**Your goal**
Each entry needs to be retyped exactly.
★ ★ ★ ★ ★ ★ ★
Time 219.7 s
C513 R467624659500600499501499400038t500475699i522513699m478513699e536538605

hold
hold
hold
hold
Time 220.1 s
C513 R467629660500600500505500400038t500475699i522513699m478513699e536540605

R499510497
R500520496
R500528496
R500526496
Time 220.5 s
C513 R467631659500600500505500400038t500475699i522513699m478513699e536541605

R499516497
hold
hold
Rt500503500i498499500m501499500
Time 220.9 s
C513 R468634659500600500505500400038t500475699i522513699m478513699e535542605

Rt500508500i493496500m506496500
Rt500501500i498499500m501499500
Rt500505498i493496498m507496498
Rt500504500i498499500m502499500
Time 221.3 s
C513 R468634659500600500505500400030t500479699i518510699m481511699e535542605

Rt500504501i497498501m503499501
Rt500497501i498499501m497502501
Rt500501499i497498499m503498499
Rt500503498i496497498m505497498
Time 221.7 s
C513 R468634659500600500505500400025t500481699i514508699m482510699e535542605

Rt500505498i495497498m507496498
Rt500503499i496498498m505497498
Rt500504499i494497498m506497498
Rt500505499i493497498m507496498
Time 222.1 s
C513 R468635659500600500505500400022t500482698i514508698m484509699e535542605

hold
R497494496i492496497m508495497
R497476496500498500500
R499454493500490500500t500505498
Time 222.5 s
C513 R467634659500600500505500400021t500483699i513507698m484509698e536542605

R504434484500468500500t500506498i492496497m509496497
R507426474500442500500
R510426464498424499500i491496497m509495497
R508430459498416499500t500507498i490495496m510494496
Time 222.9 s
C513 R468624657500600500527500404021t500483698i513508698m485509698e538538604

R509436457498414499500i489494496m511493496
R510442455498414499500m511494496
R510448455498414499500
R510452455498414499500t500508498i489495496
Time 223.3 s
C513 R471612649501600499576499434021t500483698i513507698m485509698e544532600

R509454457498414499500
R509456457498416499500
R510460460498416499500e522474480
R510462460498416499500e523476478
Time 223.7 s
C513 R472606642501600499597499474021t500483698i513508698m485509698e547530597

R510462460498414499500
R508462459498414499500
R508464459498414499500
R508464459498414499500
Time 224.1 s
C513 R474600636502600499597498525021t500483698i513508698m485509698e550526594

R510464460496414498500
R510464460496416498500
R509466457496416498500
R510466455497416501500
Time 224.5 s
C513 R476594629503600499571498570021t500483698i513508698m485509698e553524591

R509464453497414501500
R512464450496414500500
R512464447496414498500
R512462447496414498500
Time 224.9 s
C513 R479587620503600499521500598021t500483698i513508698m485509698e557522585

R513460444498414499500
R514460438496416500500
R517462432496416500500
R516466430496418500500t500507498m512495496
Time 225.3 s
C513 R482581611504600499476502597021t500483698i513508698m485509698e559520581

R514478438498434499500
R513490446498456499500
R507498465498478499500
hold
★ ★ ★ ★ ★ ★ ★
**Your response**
Time 219.7 s
C513 R467624659500600499501499400038t500475699i522513699m478513699e536538605

hold
hold
hold
hold
Time 220.1 s
C513 R467629660500600500505500400038t500475699i522513699m478513699e536540605

R499510497
R500520496
R500528496
R500526496
Time 220.5 s
C513 R467631659500600500505500400038t500475699i522513699m478513699e536541605

R499516497
hold
hold
Rt500503500i498499500m501499500
Time 220.9 s
C513 R468634659500600500505500400038t500475699i522513699m478513699e535542605

Rt500508500i493496500m506496500
Rt500501500i498499500m501499500
Rt500505498i493496498m507496498
Rt500504500i498499500m502499500
Time 221.3 s
C513 R468634659500600500505500400030t500479699i518510699m481511699e535542605

Rt500504501i497498501m503499501
Rt500497501i498499501m497502501
Rt500501499i497498499m503498499
Rt500503498i496497498m505497498
Time 221.7 s
C513 R468634659500600500505500400025t500481699i514508699m482510699e535542605

Rt500505498i495497498m507496498
Rt500503499i496498498m505497498
Rt500504499i494497498m506497498
Rt500505499i493497498m507496498
Time 222.1 s
C513 R468635659500600500505500400022t500482698i514508698m484509699e535542605

hold
R497494496i492496497m508495497
R497476496500498500500
R499454493500490500500t500505498
Time 222.5 s
C513 R467634659500600500505500400021t500483699i513507698m484509698e536542605

R504434484500468500500t500506498i492496497m509496497
R507426474500442500500
R510426464498424499500i491496497m509495497
R508430459498416499500t500507498i490495496m510494496
Time 222.9 s
C513 R468624657500600500527500404021t500483698i513508698m485509698e538538604

R509436457498414499500i489494496m511493496
R510442455498414499500m511494496
R510448455498414499500
R510452455498414499500t500508498i489495496
Time 223.3 s
C513 R471612649501600499576499434021t500483698i513507698m485509698e544532600

R509454457498414499500
R509456457498416499500
R510460460498416499500e522474480
R510462460498416499500e523476478
Time 223.7 s
C513 R472606642501600499597499474021t500483698i513508698m485509698e547530597

R510462460498414499500
R508462459498414499500
R508464459498414499500
R508464459498414499500
Time 224.1 s
C513 R474600636502600499597498525021t500483698i513508698m485509698e550526594

R510464460496414498500
R510464460496416498500
R509466457496416498500
R510466455497416501500
Time 224.5 s
C513 R476594629503600499571498570021t500483698i513508698m485509698e553524591

R509464453497414501500
R512464450496414500500
R512464447496414498500
R512462447496414498500
Time 224.9 s
C513 R479587620503600499521500598021t500483698i513508698m485509698e557522585

R513460444498414499500
R514460438496416500500
R517462432496416500500
R516466430496418500500t500507498m512495496
Time 225.3 s
C513 R482581611504600499476502597021t500483698i513508698m485509698e559520581

R514478438498434499500
R513490446498456499500
R507498465498478499500
hold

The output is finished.